In such grim circumstances, a macabre sense of humor flourished. On the anniversary of an execution, she sent Florida attorney general Jim Smith a “deathday cake” with black candles.

In another case, while trying to show a court that a mentally ill man was not “competent” to be executed, she encountered a state-hired psychiatrist who said the man had beaten her at tic-tac-toe, thus proving his mental acuity. Holdman remembered that as a child she’d seen a chicken at a fair that could play tic-tac-toe, and she tried to get such a chicken admitted as a witness. The judge “felt that bringing the chicken into the courtroom to play tic-tac-toe would degrade the dignity of the court,” Holdman later told This American Life. “I thought that the dignity of the court was degraded by executing a mentally retarded, mentally ill person.”
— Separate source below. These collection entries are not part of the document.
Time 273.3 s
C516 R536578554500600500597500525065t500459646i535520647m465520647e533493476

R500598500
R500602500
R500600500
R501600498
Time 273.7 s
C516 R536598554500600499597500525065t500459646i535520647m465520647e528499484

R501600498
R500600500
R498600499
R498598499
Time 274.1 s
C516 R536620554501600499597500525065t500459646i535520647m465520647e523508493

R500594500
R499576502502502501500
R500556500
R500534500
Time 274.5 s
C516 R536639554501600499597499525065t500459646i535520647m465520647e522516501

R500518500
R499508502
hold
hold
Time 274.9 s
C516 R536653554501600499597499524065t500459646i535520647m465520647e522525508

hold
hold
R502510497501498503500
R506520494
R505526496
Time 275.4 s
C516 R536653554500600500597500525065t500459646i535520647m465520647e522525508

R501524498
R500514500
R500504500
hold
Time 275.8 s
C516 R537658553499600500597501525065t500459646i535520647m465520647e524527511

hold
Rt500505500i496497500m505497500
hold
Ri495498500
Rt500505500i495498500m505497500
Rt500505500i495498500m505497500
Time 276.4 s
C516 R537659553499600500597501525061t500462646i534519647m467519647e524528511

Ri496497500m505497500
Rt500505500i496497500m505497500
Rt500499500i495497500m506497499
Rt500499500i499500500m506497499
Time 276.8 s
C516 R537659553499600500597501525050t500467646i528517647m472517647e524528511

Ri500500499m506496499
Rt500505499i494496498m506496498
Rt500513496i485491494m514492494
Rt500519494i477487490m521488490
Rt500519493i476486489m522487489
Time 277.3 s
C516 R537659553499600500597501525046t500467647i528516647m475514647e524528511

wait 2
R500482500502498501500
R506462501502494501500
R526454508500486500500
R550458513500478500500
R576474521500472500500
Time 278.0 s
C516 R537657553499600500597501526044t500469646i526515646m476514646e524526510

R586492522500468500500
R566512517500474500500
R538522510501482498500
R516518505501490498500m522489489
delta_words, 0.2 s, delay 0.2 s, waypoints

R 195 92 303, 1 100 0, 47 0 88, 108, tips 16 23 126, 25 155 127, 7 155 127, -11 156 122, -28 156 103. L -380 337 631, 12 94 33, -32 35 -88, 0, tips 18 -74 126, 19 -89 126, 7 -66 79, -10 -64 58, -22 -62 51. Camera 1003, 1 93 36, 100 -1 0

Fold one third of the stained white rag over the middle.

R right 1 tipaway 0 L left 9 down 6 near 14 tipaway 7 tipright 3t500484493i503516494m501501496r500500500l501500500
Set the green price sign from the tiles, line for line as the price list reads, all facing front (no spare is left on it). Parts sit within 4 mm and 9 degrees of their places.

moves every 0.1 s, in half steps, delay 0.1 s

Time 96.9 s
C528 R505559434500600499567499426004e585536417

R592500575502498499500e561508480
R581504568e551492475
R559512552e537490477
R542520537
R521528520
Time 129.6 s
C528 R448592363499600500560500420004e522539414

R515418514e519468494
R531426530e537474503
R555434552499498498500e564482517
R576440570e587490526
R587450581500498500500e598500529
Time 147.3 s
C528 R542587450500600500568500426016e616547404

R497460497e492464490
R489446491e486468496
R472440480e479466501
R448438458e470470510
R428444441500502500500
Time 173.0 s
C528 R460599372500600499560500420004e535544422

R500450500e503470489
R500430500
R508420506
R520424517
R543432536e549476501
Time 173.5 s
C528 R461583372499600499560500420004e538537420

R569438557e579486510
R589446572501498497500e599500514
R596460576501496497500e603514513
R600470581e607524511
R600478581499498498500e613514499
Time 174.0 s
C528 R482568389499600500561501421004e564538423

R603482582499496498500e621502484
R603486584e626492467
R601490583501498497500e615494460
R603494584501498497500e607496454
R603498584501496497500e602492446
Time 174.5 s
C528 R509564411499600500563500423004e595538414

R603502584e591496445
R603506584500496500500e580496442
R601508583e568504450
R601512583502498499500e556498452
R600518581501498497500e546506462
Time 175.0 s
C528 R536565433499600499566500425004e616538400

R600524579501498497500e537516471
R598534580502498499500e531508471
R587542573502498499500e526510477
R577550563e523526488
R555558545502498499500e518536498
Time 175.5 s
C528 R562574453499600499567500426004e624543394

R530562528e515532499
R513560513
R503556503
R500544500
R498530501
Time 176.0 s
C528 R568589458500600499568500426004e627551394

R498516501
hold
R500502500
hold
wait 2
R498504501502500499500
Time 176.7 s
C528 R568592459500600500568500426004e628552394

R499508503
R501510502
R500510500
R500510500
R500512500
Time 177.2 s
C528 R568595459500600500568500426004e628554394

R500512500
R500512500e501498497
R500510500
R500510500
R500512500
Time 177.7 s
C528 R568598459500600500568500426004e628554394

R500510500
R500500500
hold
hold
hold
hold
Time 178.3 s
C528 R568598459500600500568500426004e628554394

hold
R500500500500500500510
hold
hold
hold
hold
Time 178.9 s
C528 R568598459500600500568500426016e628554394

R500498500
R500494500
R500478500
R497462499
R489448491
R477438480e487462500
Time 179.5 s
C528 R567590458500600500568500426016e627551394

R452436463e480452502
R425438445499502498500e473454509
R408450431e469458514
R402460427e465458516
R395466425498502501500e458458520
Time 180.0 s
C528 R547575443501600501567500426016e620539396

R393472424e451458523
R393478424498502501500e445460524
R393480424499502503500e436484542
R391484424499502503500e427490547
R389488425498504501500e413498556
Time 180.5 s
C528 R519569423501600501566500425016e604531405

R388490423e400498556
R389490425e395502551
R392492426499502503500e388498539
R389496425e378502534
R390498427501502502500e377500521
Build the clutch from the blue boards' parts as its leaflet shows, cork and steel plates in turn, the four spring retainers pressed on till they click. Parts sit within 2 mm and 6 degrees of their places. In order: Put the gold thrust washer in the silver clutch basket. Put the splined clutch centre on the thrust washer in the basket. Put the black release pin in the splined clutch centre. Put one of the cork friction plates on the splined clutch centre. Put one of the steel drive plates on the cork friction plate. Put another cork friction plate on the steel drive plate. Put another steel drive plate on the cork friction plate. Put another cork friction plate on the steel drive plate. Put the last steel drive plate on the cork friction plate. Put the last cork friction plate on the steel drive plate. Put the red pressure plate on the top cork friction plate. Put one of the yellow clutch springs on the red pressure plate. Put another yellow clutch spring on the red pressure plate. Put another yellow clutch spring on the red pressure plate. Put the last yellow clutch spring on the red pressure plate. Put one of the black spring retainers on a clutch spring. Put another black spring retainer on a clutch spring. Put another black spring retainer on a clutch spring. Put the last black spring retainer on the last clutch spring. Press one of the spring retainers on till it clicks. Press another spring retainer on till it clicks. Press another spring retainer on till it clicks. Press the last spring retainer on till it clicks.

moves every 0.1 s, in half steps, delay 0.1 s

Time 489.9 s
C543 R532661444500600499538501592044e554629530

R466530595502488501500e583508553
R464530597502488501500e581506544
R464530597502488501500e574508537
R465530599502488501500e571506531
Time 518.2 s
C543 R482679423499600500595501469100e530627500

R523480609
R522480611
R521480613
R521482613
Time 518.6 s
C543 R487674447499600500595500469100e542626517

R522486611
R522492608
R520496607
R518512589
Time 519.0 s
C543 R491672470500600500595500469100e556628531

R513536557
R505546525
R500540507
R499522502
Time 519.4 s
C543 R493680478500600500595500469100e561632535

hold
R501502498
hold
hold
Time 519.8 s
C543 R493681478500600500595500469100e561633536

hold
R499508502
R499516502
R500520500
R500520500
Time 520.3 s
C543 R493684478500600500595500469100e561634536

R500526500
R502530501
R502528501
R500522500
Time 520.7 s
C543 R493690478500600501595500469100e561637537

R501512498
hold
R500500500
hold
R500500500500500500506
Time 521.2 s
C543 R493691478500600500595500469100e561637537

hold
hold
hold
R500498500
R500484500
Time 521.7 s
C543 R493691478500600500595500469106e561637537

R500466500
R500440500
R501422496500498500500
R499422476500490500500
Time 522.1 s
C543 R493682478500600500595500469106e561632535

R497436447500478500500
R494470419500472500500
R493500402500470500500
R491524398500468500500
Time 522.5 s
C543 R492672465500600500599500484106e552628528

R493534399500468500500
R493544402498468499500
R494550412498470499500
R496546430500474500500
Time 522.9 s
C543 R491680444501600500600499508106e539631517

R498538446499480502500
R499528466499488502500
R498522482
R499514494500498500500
Holdman later worked in California and Louisiana, and shifted from appeals to investigations before trial. Her training in anthropology allowed her to develop a deep understanding of her clients and their backgrounds. “What she saw is that killers are not just born,” said lawyer George Kendall, who represents death row inmates. “They have had unbelievably abused and neglectful lives, and that history is relevant. You become your client’s biographer, you speak to the 60 most important people in that person’s life — friend and foe.”

Many clients had suffered sexual abuse and other traumas, and trust was key. “How do you get people to talk about the worst family secrets? None of that comes easily,” said James Lohman, a lawyer who worked with her in Florida. “She figured it out, and then trained people how to do it.” Many of the mitigation specialists who followed in her footsteps are journalists and social workers. “It’s the antithesis of being a lawyer; it’s all about human feeling and connection.”

In recent years, Holdman worked with the lawyer Judy Clarke on the cases of Jared Loughner, who pled guilty to the 2011 mass shooting in Tucson in which U.S. Rep. Gabrielle Giffords was injured, and Eric Rudolph, responsible for the 1996 bombing at the Summer Olympics in Atlanta. She was famous for her devotion to her clients, and they often grew attached to her; after Ted Kaczynski, known as the Unabomber, was sentenced to life in prison for a series of bombings, he asked that Holdman be given his Montana cabin. (According to The New Yorker, the government did not let her keep it.)

Her final client was Khalid Sheikh Mohammed, who is accused of planning the 9/11 attacks. She studied Islam while preparing for his military trial. She received a Muslim burial Thursday, according to a colleague.